1. Curriculum
doctors looking at computer

Course Descriptions


Our interdisciplinary faculty offers a range of courses designed to help you apply mathematical, computational, and statistical thinking to extensive biomedical data. Explore the exciting core courses within our program or view full course descriptions in the Graduate Student Handbook.

Explore Our Courses

This course provides an introduction to computer systems and scientific computing environments to enable effective use of computational and data resources.
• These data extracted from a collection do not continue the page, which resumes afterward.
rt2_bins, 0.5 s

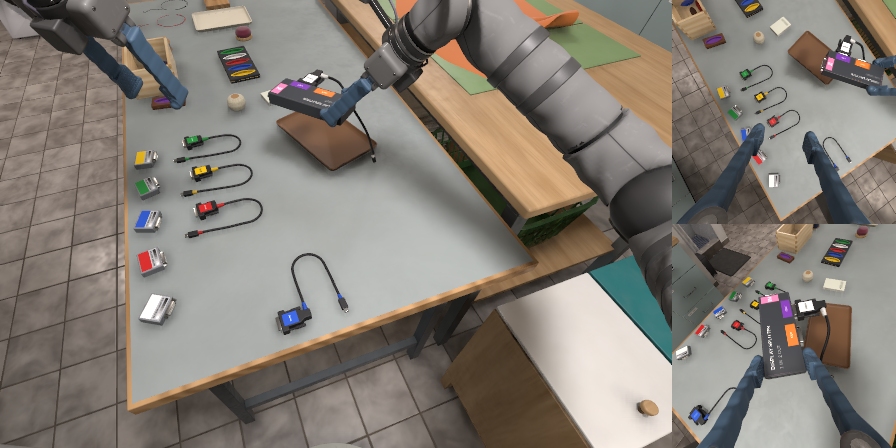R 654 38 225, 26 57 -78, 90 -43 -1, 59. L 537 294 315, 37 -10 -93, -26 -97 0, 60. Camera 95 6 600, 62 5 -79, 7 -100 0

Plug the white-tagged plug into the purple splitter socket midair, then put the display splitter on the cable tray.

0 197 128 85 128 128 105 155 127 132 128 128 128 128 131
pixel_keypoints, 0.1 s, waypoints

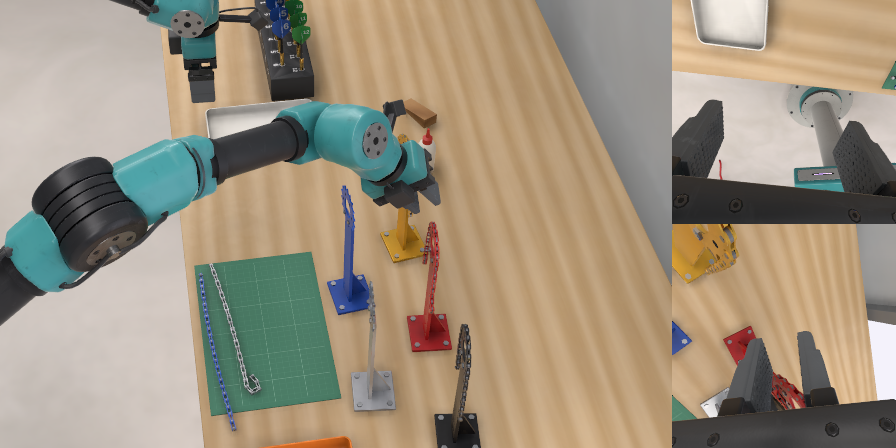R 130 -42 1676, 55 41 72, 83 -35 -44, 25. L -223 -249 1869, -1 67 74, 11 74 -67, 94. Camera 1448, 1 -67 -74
The course assumes no prior computing experience and is broken into three component modules:

  • UNIX/Linux fundamentals
  • Computer system architectures and applications in scientific computing
  • Introduction to scientific programming in Python 3

Credits: Three | Fall

This course is a computer science-intensive program intended as a survey of algorithms—that is, computational methods used to solve appropriately defined problems, and their implementation on modern scientific computing hardware.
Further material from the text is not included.